Hi @nanyasrivastav!
One important aspect to consider is whether to use a pre-trained ner
model (e.g., en_core_web_sm
) or training one from scratch (e.g., like blank:en
). Said differently, do you want to fine tune the existing entity types (e.g., ORG
, PERSON
) in an existing pipeline, add new entity types or some combination?
It sounds like you need completely new entity types and don't need the existing ner
types (at least for en_core_web_sm
). Therefore, you may be better off starting with a blank model.
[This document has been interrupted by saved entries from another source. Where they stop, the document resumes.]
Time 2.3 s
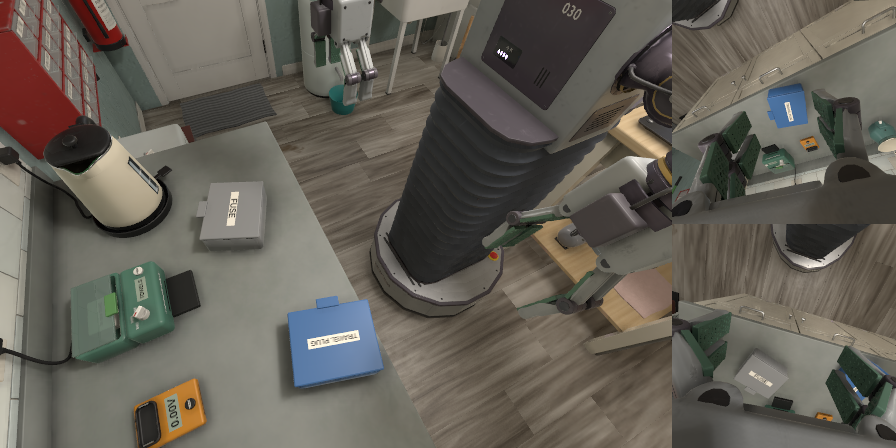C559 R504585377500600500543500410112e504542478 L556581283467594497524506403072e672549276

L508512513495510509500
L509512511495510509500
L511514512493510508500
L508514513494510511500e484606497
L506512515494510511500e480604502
The one exception may be if you wanted to keep some parts of the en_core_web_sm
pipeline -- in that case, you may be better off turning off only the pre-trained ner
component while keeping the other components you may need. See this support post for more details:
Related, how do your entity types in the SciSpacy models compare to the entity types? Are they similar, completely different, or some overlap? Similarly, if they are completely different, then you may want to train from scratch ner
models. If you add new entity types and retrain without regard to your existing entity types, you may have issues of catastrophic forgetting. There are ways around this but this may be more effort than you need.
The last part to consider is that different spaCy model pipelines have different vectors (e.g., tok2vec
) too. Looking at SciSpacy, it seems like (correct me if I'm wrong) they all use the same word vectors: word2vec word vectors trained on the Pubmed Central Open Access Subset. Therefore, if your entity types are very different than those in the ner
models for SciSpacy pipelines, you may be better off training a ner
from scratch with only those vectors.
As alternative benchmarks, you could compare performance when using different sized vectors like en_core_web_sm
, en_core_web_lg
, and en_core_web_trf
(if you have interest in transformer). Just know that for the transformer vectors, you may gain performance but at the expense of speed and higher production overhead (e.g., GPU).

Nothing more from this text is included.